ATHENS, Ga. -- Mark Richt delivered the bad news on Sunday when he confirmed that tailback Keith Marshall and receiver Justin Scott-Wesley would join wideout Malcolm Mitchell on the season-ending injury list.

With receiver Michael Bennett (knee) out and All-SEC tailback Todd Gurley (ankle) questionable for Saturday's game against No. 25 Missouri (5-0, 1-0 SEC), No. 7 Georgia (4-1, 3-0) has little time to identify the personnel who must play larger roles in order to hang with a Tigers offense that ranks among the nation's most productive units.

Here are four groups/trends to watch as the Bulldogs move forward:

Freshman tailbacks: With Georgia's two star backs both possibly out Saturday, it's certainly possible we will see another heavy dose of true freshmen J.J. Green -- who rushed for 129 yards last Saturday against Tennessee -- and Brendan Douglas at tailback.

[+] EnlargeBrendan Douglas
Jim Brown/USA TODAY SportsBrendan Douglas and fellow freshman J.J. Green likely will be asked to shoulder more of the load.
That isn't necessarily a scary proposition for the Bulldogs, who have seen the young duo perform well in practice and in spot duty up until last Saturday's overtime win.

“We see those guys in practice, and they do a great job of breaking tackles or shaking guys or breaking loose for touchdowns against a great defense,” offensive guard Chris Burnette said. “Seeing them do that in practice, we know they're capable of doing that in a game.”

The larger question is what happens if Gurley is unable to play Saturday. If one of the top running backs in the nation remains unable to go as the week progresses -- and he once again did not practice on Monday -- Georgia's coaches might have to take a longer look this week at freshman A.J. Turman.

He seemed like a certain redshirt candidate a week ago, but Richt's staff must determine whether the two freshmen who already have played and walk-ons Kyle Karempelis and Brandon Harton would be enough to carry the load without Gurley and Marshall.

“A lot may depend on how Gurley's doing,” Richt said. “If Gurley comes back and you've got the other two, you don't normally have to go three backs. But if Gurley can't go, then we've got to try to figure out what we're going to do. We've got Harton and Karempelis that have played for us before, so those are possibilities. We've just got to kind of try to figure that out.

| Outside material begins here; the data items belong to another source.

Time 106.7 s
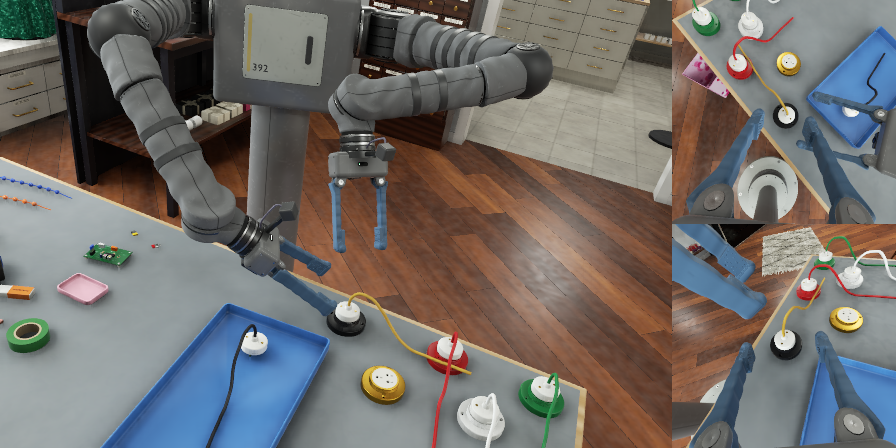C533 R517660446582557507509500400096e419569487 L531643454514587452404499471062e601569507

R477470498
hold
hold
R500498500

Wild cards: Speaking of Turman, he's not the only newcomer who has not played yet and still might or might not make an impact this fall.

Receivers Tramel Terry and Jonathon Rumph -- Georgia's second- and sixth-highest-rated 2013 signees in ESPN's player rankings -- have not played to date but still could factor into offensive coordinator Mike Bobo's plans ... eventually.

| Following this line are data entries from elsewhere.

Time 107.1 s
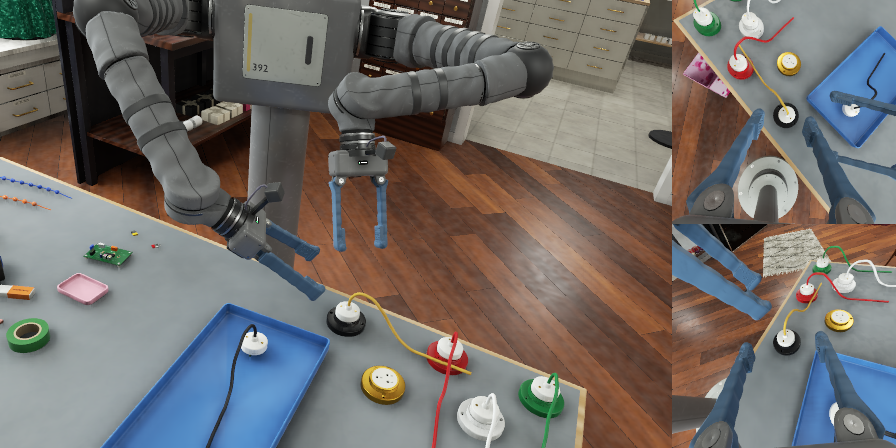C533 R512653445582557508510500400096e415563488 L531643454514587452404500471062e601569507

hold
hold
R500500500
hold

Richt said "it's very doubtful that [Rumph would] be ready" for the Missouri game while still dealing with a left hamstring strain, but "after that, we're going to definitely try to get him ready."

Meanwhile, Terry struggled during preseason practice while still recovering from offseason ACL surgery and seemed set to redshirt this season. But because of the receiver attrition, the freshman might be someone the coaches eventually consider.

“I just think the longer he practices coming back from his injury, the better he'll be,” Richt said. “Is he really ready for this type of competition? I don't know.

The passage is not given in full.